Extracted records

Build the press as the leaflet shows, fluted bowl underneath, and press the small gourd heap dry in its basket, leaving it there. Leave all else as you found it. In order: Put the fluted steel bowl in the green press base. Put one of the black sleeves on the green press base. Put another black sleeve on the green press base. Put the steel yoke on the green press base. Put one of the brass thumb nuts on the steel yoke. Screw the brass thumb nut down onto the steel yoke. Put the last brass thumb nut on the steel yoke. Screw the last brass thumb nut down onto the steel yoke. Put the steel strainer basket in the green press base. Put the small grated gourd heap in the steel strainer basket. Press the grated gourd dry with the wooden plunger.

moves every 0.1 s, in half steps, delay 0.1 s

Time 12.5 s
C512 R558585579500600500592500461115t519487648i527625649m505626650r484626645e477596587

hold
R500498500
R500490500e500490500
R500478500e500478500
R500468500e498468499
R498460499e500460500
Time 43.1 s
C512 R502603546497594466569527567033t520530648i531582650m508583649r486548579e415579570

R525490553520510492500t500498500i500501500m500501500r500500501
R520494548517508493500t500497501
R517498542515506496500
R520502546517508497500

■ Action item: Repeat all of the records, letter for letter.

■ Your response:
Build the press as the leaflet shows, fluted bowl underneath, and press the small gourd heap dry in its basket, leaving it there. Leave all else as you found it. In order: Put the fluted steel bowl in the green press base. Put one of the black sleeves on the green press base. Put another black sleeve on the green press base. Put the steel yoke on the green press base. Put one of the brass thumb nuts on the steel yoke. Screw the brass thumb nut down onto the steel yoke. Put the last brass thumb nut on the steel yoke. Screw the last brass thumb nut down onto the steel yoke. Put the steel strainer basket in the green press base. Put the small grated gourd heap in the steel strainer basket. Press the grated gourd dry with the wooden plunger.

moves every 0.1 s, in half steps, delay 0.1 s

Time 12.5 s
C512 R558585579500600500592500461115t519487648i527625649m505626650r484626645e477596587

hold
R500498500
R500490500e500490500
R500478500e500478500
R500468500e498468499
R498460499e500460500
Time 43.1 s
C512 R502603546497594466569527567033t520530648i531582650m508583649r486548579e415579570

R525490553520510492500t500498500i500501500m500501500r500500501
R520494548517508493500t500497501
R517498542515506496500
R520502546517508497500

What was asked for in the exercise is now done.